Le 15 octobre 2020, Azim Epsirkhanov a d’abord tenté, en vain, de se procurer une arme à feu à la demande d’Abdoullakh Anzorov. Puis ils l’accompagnèrent tous les deux à Rouen pour acheter un couteau. Le lendemain, jour de l’attentat, Naïm Boudaoud accompagnait cet ami gênant en région parisienne. Abdoullakh Anzorov y a acquis deux pistolets à balle puis a été déposé près du collège de Samuel Paty, trois heures avant de l’assassiner. “Nous ne savions pas ce qu’il préparait” ont assuré les deux accusés à l’audience. Sans convaincre le tribunal de se montrer sévère à leur encontre.

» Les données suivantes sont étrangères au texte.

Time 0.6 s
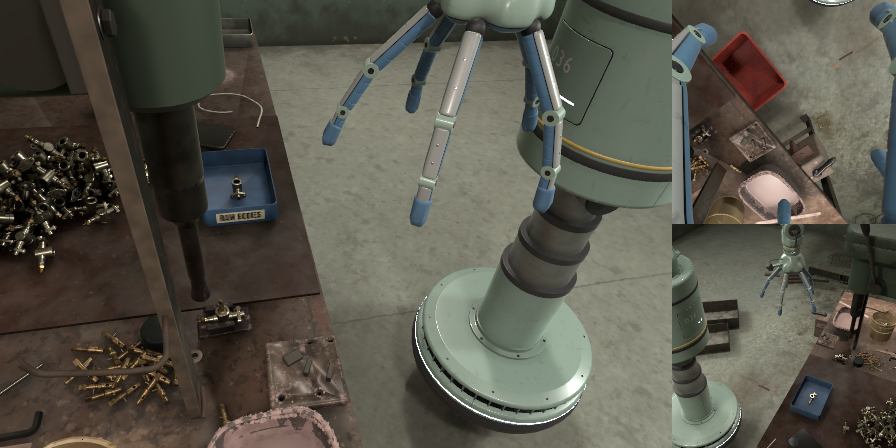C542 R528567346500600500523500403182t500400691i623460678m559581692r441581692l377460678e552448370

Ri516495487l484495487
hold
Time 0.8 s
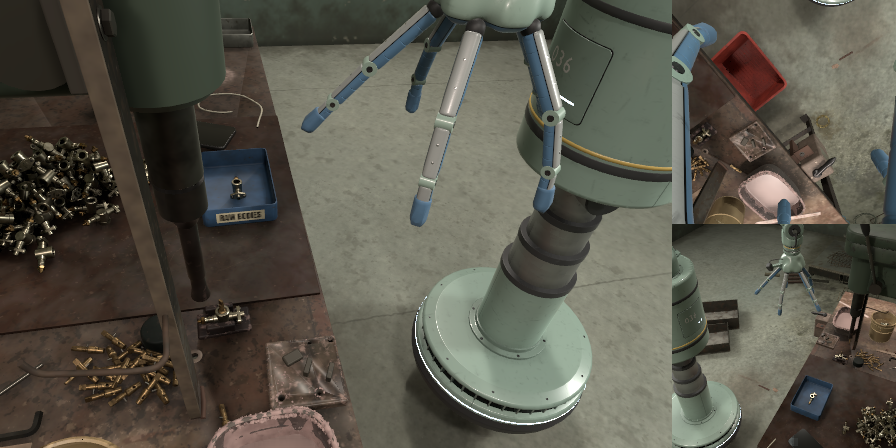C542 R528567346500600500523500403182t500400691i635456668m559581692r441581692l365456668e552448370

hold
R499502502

Elle estime que les deux hommes ne pouvaient dans un premier - ignorer la radicalisation de leur ami. Ils étaient conscients que l’aide qu’ils lui apportaient, “a dû permettre une atteinte à l’intégrité physique d’un tiers”. Le tribunal estime toutefois qu’il n’a pas été démontré qu’ils “ont été informés de son intention de tuer Samuel Paty”. Les mots sont juridiquement importants. Lundi, le parquet avait en effet demandé à la cour d’assises de ne pas maintenir la charge de « complicité d’assassinat » terroriste, passible de la réclusion à perpétuité. Selon les avocats généraux, il n’a pas été possible de préciser « pour démontrer qu’ils avaient connaissance de la nature précise de l’acte. Mais là encore, le tribunal a pris le contre-pied de l’accusation en estimant queUNZim Epsirkhanov, et Naïm Boudaoud, doivent en effet être juridiquement considérés comme “complices” du terroriste.

Reste le cas des quatre derniers accusés, ceux des « jihadosphère » qui a échangé divers messages avec le terroriste avant son acte. Le parquet avait requis à leur encontre des peines allant d’un an à cinq ans, dont 18 mois avec sursis. Finalement le tribunal a prononcé à leur encontre des peines de 5 ans d’emprisonnement à 3 ans avec sursis.

Des faits « absolument barbares »

Avant de conclure, le président dresse un bilan plus général des motivations de la Cour. “Elle s’est efforcée de prendre en compte la gravité exceptionnelle des faits relatifs à l’assassinat d’un enseignant à la sortie de l’école par décapitation à l’aide d’une arme blanche (…), ceux-ci d’une barbarie absolue constituent une atteinte irrémédiable aux valeurs de la république et de la laïcité”, sur le sanctuaire de l’école, provoquant des troubles considérables dans le pays et plus particulièrement au sein du corps enseignant et un traumatisme définitif et durable, notamment pour son fils de 5 ans »

Fin du verdict. Dans la salle, les filles de Brahim Chnina sont dévastées. On ressent de la colère chez certains, de l’incompréhension chez beaucoup. L’émotion est immense chez tous les proches qui agitent la main en direction du carton. A la sortie, c’est très vite le ballet des avocats devant les micros et les caméras. Alors qu’il avait dénoncé une mise en examen “scandaleux” Lundi, Me Francis Spizner, côté parties civiles, estime sur le fond que la République est sauvée. Les avocats de la défense, les yeux rougis, s’insurgeent pour dénoncer une décision prise “pour avis” et “contre la loi”. Ensuite, Gaëlle Paty prend la parole, « Je suis ému et soulagé. Entendre ces mots « coupable » était la chose la plus importante pour moi. Et pour mes parents »a déclaré la sœur de Samuel Paty, consciente qu’il y aura un deuxième procès, Abdelhakim Sefrioui, ayant annoncé à l’audience son intention de faire appel.